Hi, while running a parallel numba code, threads would freeze with no warning. This could be avoided by simply generating a random number within the thread loop. I don’t know if it is a bug with Numba or if there is something wrong with my algorithm. The whole code is very long, so I wrote a shorter version with the same parallel logic, but without the main calculations.
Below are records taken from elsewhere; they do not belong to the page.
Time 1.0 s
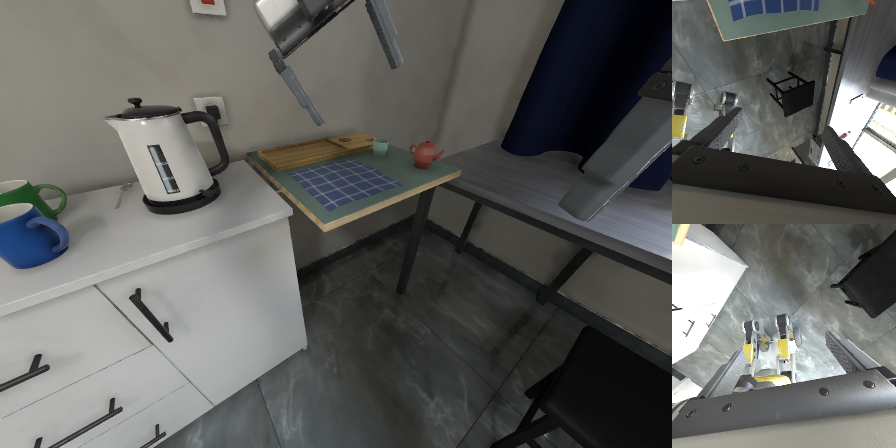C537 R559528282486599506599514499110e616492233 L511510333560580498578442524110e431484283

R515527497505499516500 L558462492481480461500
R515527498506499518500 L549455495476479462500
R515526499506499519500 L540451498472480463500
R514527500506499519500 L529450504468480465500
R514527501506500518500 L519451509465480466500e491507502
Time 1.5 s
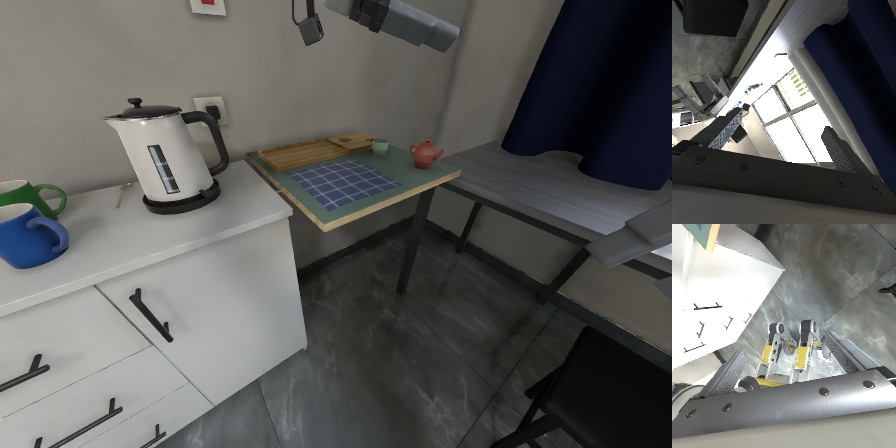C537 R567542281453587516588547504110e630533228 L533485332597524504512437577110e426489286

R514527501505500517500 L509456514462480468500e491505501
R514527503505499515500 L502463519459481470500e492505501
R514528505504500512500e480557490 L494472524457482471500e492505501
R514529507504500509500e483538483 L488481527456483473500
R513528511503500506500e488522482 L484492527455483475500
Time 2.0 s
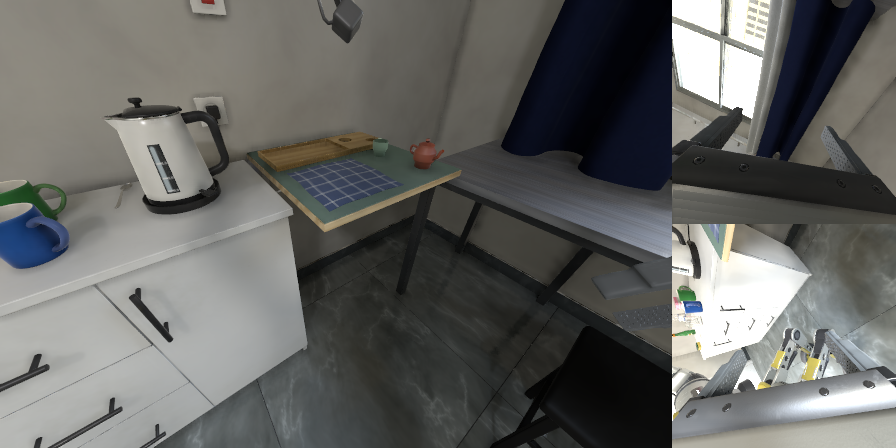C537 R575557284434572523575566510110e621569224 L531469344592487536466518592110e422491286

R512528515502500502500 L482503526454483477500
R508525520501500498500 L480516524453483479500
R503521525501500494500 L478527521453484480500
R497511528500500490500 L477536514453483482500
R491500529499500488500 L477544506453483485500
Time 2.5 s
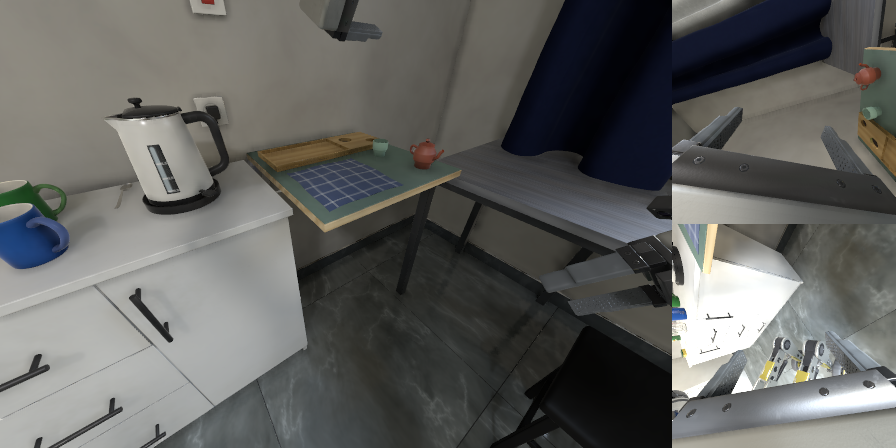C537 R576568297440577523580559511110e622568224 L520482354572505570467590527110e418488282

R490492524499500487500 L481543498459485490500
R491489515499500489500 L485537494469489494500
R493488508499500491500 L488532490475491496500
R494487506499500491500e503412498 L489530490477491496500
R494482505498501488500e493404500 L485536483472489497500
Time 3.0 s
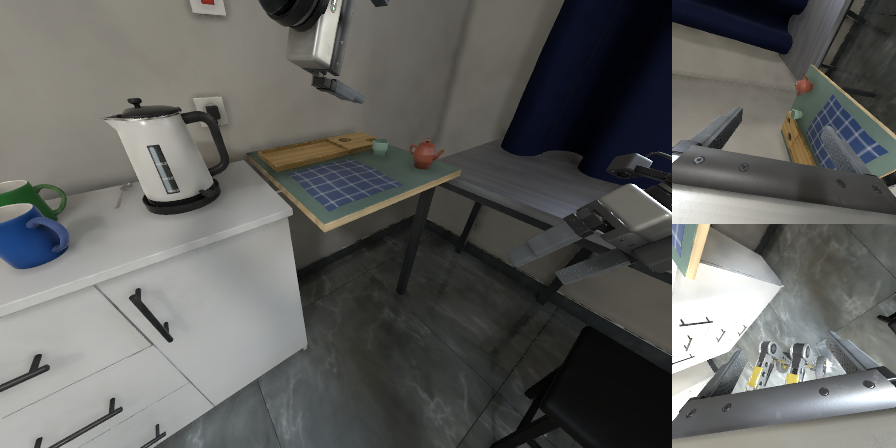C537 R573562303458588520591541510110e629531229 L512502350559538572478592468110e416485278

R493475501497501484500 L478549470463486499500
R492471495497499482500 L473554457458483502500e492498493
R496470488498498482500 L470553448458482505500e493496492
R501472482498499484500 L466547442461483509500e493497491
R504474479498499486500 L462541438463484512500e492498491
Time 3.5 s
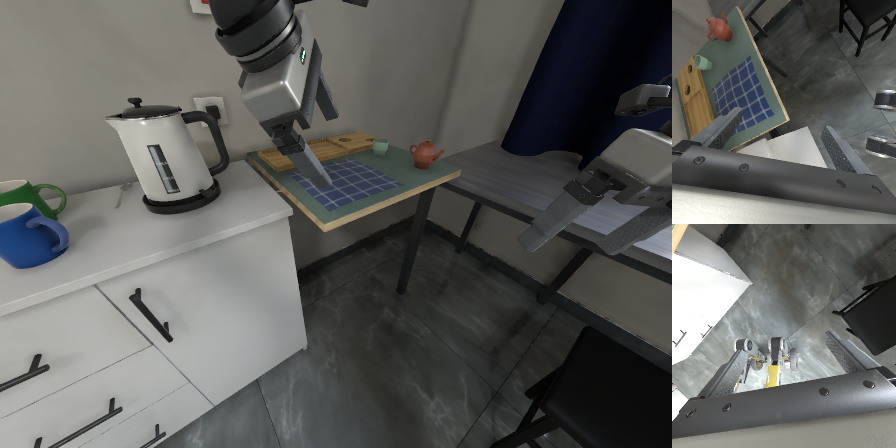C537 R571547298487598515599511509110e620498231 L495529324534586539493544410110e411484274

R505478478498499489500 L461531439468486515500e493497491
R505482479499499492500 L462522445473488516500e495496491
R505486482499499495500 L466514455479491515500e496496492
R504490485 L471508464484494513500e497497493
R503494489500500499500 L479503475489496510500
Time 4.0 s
If the function is run with with_bug=True, the thread will freeze, if with_bug=False, it will run in about 40s.

After this workaround, the code worked perfectly, I got a ~6x speedup with the parallel code, and it can run without freezing even with tens of minutes calculations.

The main justification for this algorithm is that in the full code, worker_subresult is replaced by multiple lists with variable length, and the main thread consolidates all lists in a main list, with all values in the same order.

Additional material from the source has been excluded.